Das Böse ist immer und überall: Faith (Lin Shaye) erlebt blutige Momente im Grusel-Film „The Grudge“. Foto: Sony Pictures - Sony Pictures

Grusel-Fans dürfen sich auf ein starkes Kinojahr einstellen: Filme wie „The Grudge“ und „Underwater“, die bereits zum Jahresanfang starten, sind nur der Anfang. Selbst der legendäre „Halloween“-Maskenkiller Michael Myers treibt wieder sein Unwesen.

EsslingenIm April wird sie 30: Die vor allem durch ihren Auftritt als Bella Swan in den Verfilmungen der „Twilight“-Romane bekannt gewordene Kristen Stewart, zu deren Kino-Portfolio Werke wie „Into the Wild“, „Still Alice“ oder „Die irre Heldentour des Billy Lynn“ zählen. In William Eubanks „Underwater – Es ist erwacht“ begibt sich Stewart nun auf ungewohnt gruseliges Terrain. Und dem Kinopublikum steht in diesem Jahr noch mehr Nervenkitzel ins Haus.

In „Underwater“ geht es um eine Gruppe von Wissenschaftlern, die tief unter Wasser von einem Seebeben heimgesucht wird, das ihre Forschungsstation schwer in Mitleidenschaft zieht und ein unheimliches Wesen zum Leben erweckt. Kristen Stewart verkörpert wie Vincent Cassel eine der Hauptfiguren. „Underwater“ erinnert sowohl von der Geschichte und den Bildern her als auch von der von Kristen Stewart getragenen Wasserstoff-Kurzhaar-Frisur (man denke an Sigourney Weaver) ein wenig an etablierte Grusel-Filmwerke wie „Alien“ oder „The Abyss“. Der 95-Minüter mit einer FSK-Freigabe ab 16 Jahren kommt hierzulande übrigens schon einen Tag vor dem US-Kinostart in die Kinos.

Für Horror-Fans startet heute noch ein weiterer Film: Nicolas Pesces „The Grudge“, ebenfalls ab 16 Jahren freigegeben, ist die Neuauflage eines Gruselfilms, der 2004 in den Kinos lief. Damals bekam es Sarah Michelle Gellar als Austauschstudentin in Tokio mit einem bösen Geist zu tun. Diesmal ist es eine alleinerziehende Polizistin (Andrea Riseborough), die es zwecks Ermittlungen in ein Haus zieht, in dem ein unguter Geist sein Unwesen treibt. In der Folge muss sie nicht nur um ihr, sondern auch um das Leben ihres kleinen Sohnes bangen.

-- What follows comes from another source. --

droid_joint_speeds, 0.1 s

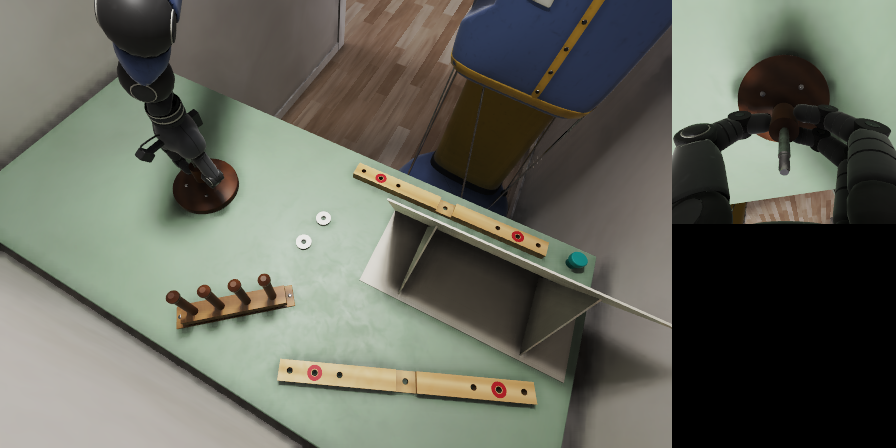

Zu den Produzenten des 95-Minüters gehört eine Legende des Gruselfilm-Genres: Sam Raimi, der unter anderem verantwortlich zeichnet für einen der wichtigsten Streifen des Horror-Bereichs überhaupt: „Tanz der Teufel“ aus dem Jahr 1981.

„Underwater“ und „The Grudge“ markieren nur den Auftakt dar für ein Jahr, in dem sich Horror-Fans auf manch weiteren Grusel- und Schockmoment freuen dürfen: So schickt etwa die Regisseurin Floria Sigismondi im Frühjahr 2020 eine auf Henry James zurückgehende Geschichte namens „Die Besessenen“ ins Horror-Rennen. Bereits im März wird die wunderbare Elisabeth Moss von ihrem toten Ex verfolgt in „Der Unsichtbare“. Für den Sommer ist eine Rückkehr des „Candyman“ angekündigt, der schon Anfang der 90er auf Kinoleinwänden für Angst und Schrecken sorgte. Der dritte Teil von „The Conjuring“ (erneut mit Vera Farmiga und Patrick Wilson) steht für September in den Horror-Kalendern. Schließlich, und in der Grusel-Gemeinde vielleicht am meisten erwartet, wird Michael Myers den Fans erneut die Ehre erweisen: der legendäre Maskenkiller aus „Halloween“. Der neue, wieder von David Gordon Green inszenierte Film ist für Mitte Oktober angekündigt. Vieles spricht dafür, dass auch 2020 die Lust auf Unerklärliches die Kinokassen zum Klingeln bringt.

Eröffnet wird das neue Kinojahr im Gruselbereich mit zwei nervenzehrenden Filmen: Auf einer unterseeischen Bohrinsel wird Kristen Stewart nicht nur mit einem Erdbeben konfrontiert, derweil erzählt „The Grudge“ von einem verfluchten Haus.